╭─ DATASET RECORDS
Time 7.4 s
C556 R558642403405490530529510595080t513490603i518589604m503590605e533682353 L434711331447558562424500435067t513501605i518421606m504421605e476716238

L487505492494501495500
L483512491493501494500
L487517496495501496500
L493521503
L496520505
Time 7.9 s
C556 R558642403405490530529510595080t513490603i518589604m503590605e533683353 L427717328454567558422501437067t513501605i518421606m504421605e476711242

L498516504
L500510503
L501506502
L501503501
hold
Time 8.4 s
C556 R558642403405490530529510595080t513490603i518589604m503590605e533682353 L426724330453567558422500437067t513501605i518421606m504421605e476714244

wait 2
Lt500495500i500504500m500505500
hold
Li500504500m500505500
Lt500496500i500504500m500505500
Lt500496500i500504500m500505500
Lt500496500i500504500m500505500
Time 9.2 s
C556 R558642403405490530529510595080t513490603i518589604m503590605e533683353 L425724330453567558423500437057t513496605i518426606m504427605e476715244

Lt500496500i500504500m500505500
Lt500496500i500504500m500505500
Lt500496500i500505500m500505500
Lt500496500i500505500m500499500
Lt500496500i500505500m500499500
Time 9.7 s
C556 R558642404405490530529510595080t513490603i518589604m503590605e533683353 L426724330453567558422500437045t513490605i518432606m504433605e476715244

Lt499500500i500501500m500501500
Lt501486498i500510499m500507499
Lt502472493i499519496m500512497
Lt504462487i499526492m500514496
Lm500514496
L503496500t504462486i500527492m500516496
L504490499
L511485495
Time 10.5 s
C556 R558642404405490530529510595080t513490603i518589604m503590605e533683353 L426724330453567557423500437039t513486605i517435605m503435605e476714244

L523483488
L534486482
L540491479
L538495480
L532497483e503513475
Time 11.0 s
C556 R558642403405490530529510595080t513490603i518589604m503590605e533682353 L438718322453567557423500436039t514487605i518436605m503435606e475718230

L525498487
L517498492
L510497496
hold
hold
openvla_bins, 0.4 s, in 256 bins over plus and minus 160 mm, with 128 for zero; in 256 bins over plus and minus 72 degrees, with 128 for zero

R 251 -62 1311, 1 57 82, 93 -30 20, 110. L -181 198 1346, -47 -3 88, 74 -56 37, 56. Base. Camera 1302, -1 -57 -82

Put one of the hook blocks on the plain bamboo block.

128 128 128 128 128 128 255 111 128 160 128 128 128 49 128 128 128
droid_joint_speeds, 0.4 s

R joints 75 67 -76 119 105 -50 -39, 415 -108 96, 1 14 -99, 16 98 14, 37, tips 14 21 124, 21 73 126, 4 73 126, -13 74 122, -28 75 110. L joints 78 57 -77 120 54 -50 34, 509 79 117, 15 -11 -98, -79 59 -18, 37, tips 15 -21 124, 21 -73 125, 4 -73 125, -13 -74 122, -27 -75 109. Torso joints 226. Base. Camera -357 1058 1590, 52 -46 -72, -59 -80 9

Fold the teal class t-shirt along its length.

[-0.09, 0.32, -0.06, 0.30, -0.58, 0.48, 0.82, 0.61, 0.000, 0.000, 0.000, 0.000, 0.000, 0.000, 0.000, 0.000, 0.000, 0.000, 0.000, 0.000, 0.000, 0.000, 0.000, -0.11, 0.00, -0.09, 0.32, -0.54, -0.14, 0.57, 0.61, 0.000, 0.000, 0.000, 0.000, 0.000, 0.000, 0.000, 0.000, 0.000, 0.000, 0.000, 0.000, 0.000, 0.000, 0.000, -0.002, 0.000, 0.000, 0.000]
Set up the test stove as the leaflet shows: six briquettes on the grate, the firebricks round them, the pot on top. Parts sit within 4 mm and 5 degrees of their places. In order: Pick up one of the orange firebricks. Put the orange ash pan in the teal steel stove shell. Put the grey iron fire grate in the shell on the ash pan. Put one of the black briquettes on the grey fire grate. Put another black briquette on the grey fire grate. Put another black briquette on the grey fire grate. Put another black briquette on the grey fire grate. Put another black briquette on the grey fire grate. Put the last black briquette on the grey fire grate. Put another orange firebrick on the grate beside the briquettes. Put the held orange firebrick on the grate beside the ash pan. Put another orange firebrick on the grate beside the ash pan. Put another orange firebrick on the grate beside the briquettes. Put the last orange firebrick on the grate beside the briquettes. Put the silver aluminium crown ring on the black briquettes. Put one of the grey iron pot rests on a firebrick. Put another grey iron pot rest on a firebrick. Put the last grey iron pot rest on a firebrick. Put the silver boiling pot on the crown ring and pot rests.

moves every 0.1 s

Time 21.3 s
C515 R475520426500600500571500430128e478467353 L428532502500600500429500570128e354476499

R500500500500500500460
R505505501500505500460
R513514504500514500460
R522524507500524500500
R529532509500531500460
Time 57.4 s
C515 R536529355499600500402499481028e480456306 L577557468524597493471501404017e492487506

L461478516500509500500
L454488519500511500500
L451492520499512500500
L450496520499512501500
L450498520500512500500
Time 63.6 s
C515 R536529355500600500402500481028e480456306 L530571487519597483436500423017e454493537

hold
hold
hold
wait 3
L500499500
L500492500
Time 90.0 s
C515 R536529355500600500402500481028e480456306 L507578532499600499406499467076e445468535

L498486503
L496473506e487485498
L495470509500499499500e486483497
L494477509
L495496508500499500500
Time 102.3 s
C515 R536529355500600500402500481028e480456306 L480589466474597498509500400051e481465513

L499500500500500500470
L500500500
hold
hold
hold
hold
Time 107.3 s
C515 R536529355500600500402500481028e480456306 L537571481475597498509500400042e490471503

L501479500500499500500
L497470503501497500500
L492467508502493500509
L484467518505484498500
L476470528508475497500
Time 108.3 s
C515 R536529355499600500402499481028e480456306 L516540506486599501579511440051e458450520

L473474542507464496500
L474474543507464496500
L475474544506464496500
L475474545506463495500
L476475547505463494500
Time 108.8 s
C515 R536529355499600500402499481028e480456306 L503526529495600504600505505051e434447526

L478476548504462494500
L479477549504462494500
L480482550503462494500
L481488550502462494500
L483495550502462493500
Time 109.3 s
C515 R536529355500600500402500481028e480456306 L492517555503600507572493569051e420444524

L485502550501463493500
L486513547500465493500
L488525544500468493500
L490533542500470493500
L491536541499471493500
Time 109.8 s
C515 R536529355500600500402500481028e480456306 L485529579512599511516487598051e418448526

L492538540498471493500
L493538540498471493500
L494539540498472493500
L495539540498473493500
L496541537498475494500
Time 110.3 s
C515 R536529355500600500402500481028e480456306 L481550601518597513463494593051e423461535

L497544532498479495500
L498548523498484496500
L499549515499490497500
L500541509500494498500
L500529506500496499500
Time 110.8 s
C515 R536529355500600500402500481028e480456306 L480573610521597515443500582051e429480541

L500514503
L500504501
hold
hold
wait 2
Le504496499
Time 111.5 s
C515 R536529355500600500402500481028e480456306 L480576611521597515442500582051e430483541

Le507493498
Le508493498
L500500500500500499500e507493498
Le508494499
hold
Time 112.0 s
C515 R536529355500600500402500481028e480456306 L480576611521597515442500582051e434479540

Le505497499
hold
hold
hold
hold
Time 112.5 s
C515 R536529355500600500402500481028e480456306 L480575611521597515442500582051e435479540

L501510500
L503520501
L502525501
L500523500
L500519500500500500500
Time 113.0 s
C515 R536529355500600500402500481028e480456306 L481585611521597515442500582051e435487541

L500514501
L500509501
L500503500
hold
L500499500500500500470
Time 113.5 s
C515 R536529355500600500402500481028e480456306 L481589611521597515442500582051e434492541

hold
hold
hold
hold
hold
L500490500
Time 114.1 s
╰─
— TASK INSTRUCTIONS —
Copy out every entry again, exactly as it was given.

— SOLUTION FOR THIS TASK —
Time 7.4 s
C556 R558642403405490530529510595080t513490603i518589604m503590605e533682353 L434711331447558562424500435067t513501605i518421606m504421605e476716238

L487505492494501495500
L483512491493501494500
L487517496495501496500
L493521503
L496520505
Time 7.9 s
C556 R558642403405490530529510595080t513490603i518589604m503590605e533683353 L427717328454567558422501437067t513501605i518421606m504421605e476711242

L498516504
L500510503
L501506502
L501503501
hold
Time 8.4 s
C556 R558642403405490530529510595080t513490603i518589604m503590605e533682353 L426724330453567558422500437067t513501605i518421606m504421605e476714244

wait 2
Lt500495500i500504500m500505500
hold
Li500504500m500505500
Lt500496500i500504500m500505500
Lt500496500i500504500m500505500
Lt500496500i500504500m500505500
Time 9.2 s
C556 R558642403405490530529510595080t513490603i518589604m503590605e533683353 L425724330453567558423500437057t513496605i518426606m504427605e476715244

Lt500496500i500504500m500505500
Lt500496500i500504500m500505500
Lt500496500i500505500m500505500
Lt500496500i500505500m500499500
Lt500496500i500505500m500499500
Time 9.7 s
C556 R558642404405490530529510595080t513490603i518589604m503590605e533683353 L426724330453567558422500437045t513490605i518432606m504433605e476715244

Lt499500500i500501500m500501500
Lt501486498i500510499m500507499
Lt502472493i499519496m500512497
Lt504462487i499526492m500514496
Lm500514496
L503496500t504462486i500527492m500516496
L504490499
L511485495
Time 10.5 s
C556 R558642404405490530529510595080t513490603i518589604m503590605e533683353 L426724330453567557423500437039t513486605i517435605m503435605e476714244

L523483488
L534486482
L540491479
L538495480
L532497483e503513475
Time 11.0 s
C556 R558642403405490530529510595080t513490603i518589604m503590605e533682353 L438718322453567557423500436039t514487605i518436605m503435606e475718230

L525498487
L517498492
L510497496
hold
hold
openvla_bins, 0.4 s, in 256 bins over plus and minus 160 mm, with 128 for zero; in 256 bins over plus and minus 72 degrees, with 128 for zero

R 251 -62 1311, 1 57 82, 93 -30 20, 110. L -181 198 1346, -47 -3 88, 74 -56 37, 56. Base. Camera 1302, -1 -57 -82

Put one of the hook blocks on the plain bamboo block.

128 128 128 128 128 128 255 111 128 160 128 128 128 49 128 128 128
droid_joint_speeds, 0.4 s

R joints 75 67 -76 119 105 -50 -39, 415 -108 96, 1 14 -99, 16 98 14, 37, tips 14 21 124, 21 73 126, 4 73 126, -13 74 122, -28 75 110. L joints 78 57 -77 120 54 -50 34, 509 79 117, 15 -11 -98, -79 59 -18, 37, tips 15 -21 124, 21 -73 125, 4 -73 125, -13 -74 122, -27 -75 109. Torso joints 226. Base. Camera -357 1058 1590, 52 -46 -72, -59 -80 9

Fold the teal class t-shirt along its length.

[-0.09, 0.32, -0.06, 0.30, -0.58, 0.48, 0.82, 0.61, 0.000, 0.000, 0.000, 0.000, 0.000, 0.000, 0.000, 0.000, 0.000, 0.000, 0.000, 0.000, 0.000, 0.000, 0.000, -0.11, 0.00, -0.09, 0.32, -0.54, -0.14, 0.57, 0.61, 0.000, 0.000, 0.000, 0.000, 0.000, 0.000, 0.000, 0.000, 0.000, 0.000, 0.000, 0.000, 0.000, 0.000, 0.000, -0.002, 0.000, 0.000, 0.000]
Set up the test stove as the leaflet shows: six briquettes on the grate, the firebricks round them, the pot on top. Parts sit within 4 mm and 5 degrees of their places. In order: Pick up one of the orange firebricks. Put the orange ash pan in the teal steel stove shell. Put the grey iron fire grate in the shell on the ash pan. Put one of the black briquettes on the grey fire grate. Put another black briquette on the grey fire grate. Put another black briquette on the grey fire grate. Put another black briquette on the grey fire grate. Put another black briquette on the grey fire grate. Put the last black briquette on the grey fire grate. Put another orange firebrick on the grate beside the briquettes. Put the held orange firebrick on the grate beside the ash pan. Put another orange firebrick on the grate beside the ash pan. Put another orange firebrick on the grate beside the briquettes. Put the last orange firebrick on the grate beside the briquettes. Put the silver aluminium crown ring on the black briquettes. Put one of the grey iron pot rests on a firebrick. Put another grey iron pot rest on a firebrick. Put the last grey iron pot rest on a firebrick. Put the silver boiling pot on the crown ring and pot rests.

moves every 0.1 s

Time 21.3 s
C515 R475520426500600500571500430128e478467353 L428532502500600500429500570128e354476499

R500500500500500500460
R505505501500505500460
R513514504500514500460
R522524507500524500500
R529532509500531500460
Time 57.4 s
C515 R536529355499600500402499481028e480456306 L577557468524597493471501404017e492487506

L461478516500509500500
L454488519500511500500
L451492520499512500500
L450496520499512501500
L450498520500512500500
Time 63.6 s
C515 R536529355500600500402500481028e480456306 L530571487519597483436500423017e454493537

hold
hold
hold
wait 3
L500499500
L500492500
Time 90.0 s
C515 R536529355500600500402500481028e480456306 L507578532499600499406499467076e445468535

L498486503
L496473506e487485498
L495470509500499499500e486483497
L494477509
L495496508500499500500
Time 102.3 s
C515 R536529355500600500402500481028e480456306 L480589466474597498509500400051e481465513

L499500500500500500470
L500500500
hold
hold
hold
hold
Time 107.3 s
C515 R536529355500600500402500481028e480456306 L537571481475597498509500400042e490471503

L501479500500499500500
L497470503501497500500
L492467508502493500509
L484467518505484498500
L476470528508475497500
Time 108.3 s
C515 R536529355499600500402499481028e480456306 L516540506486599501579511440051e458450520

L473474542507464496500
L474474543507464496500
L475474544506464496500
L475474545506463495500
L476475547505463494500
Time 108.8 s
C515 R536529355499600500402499481028e480456306 L503526529495600504600505505051e434447526

L478476548504462494500
L479477549504462494500
L480482550503462494500
L481488550502462494500
L483495550502462493500
Time 109.3 s
C515 R536529355500600500402500481028e480456306 L492517555503600507572493569051e420444524

L485502550501463493500
L486513547500465493500
L488525544500468493500
L490533542500470493500
L491536541499471493500
Time 109.8 s
C515 R536529355500600500402500481028e480456306 L485529579512599511516487598051e418448526

L492538540498471493500
L493538540498471493500
L494539540498472493500
L495539540498473493500
L496541537498475494500
Time 110.3 s
C515 R536529355500600500402500481028e480456306 L481550601518597513463494593051e423461535

L497544532498479495500
L498548523498484496500
L499549515499490497500
L500541509500494498500
L500529506500496499500
Time 110.8 s
C515 R536529355500600500402500481028e480456306 L480573610521597515443500582051e429480541

L500514503
L500504501
hold
hold
wait 2
Le504496499
Time 111.5 s
C515 R536529355500600500402500481028e480456306 L480576611521597515442500582051e430483541

Le507493498
Le508493498
L500500500500500499500e507493498
Le508494499
hold
Time 112.0 s
C515 R536529355500600500402500481028e480456306 L480576611521597515442500582051e434479540

Le505497499
hold
hold
hold
hold
Time 112.5 s
C515 R536529355500600500402500481028e480456306 L480575611521597515442500582051e435479540

L501510500
L503520501
L502525501
L500523500
L500519500500500500500
Time 113.0 s
C515 R536529355500600500402500481028e480456306 L481585611521597515442500582051e435487541

L500514501
L500509501
L500503500
hold
L500499500500500500470
Time 113.5 s
C515 R536529355500600500402500481028e480456306 L481589611521597515442500582051e434492541

hold
hold
hold
hold
hold
L500490500
Time 114.1 s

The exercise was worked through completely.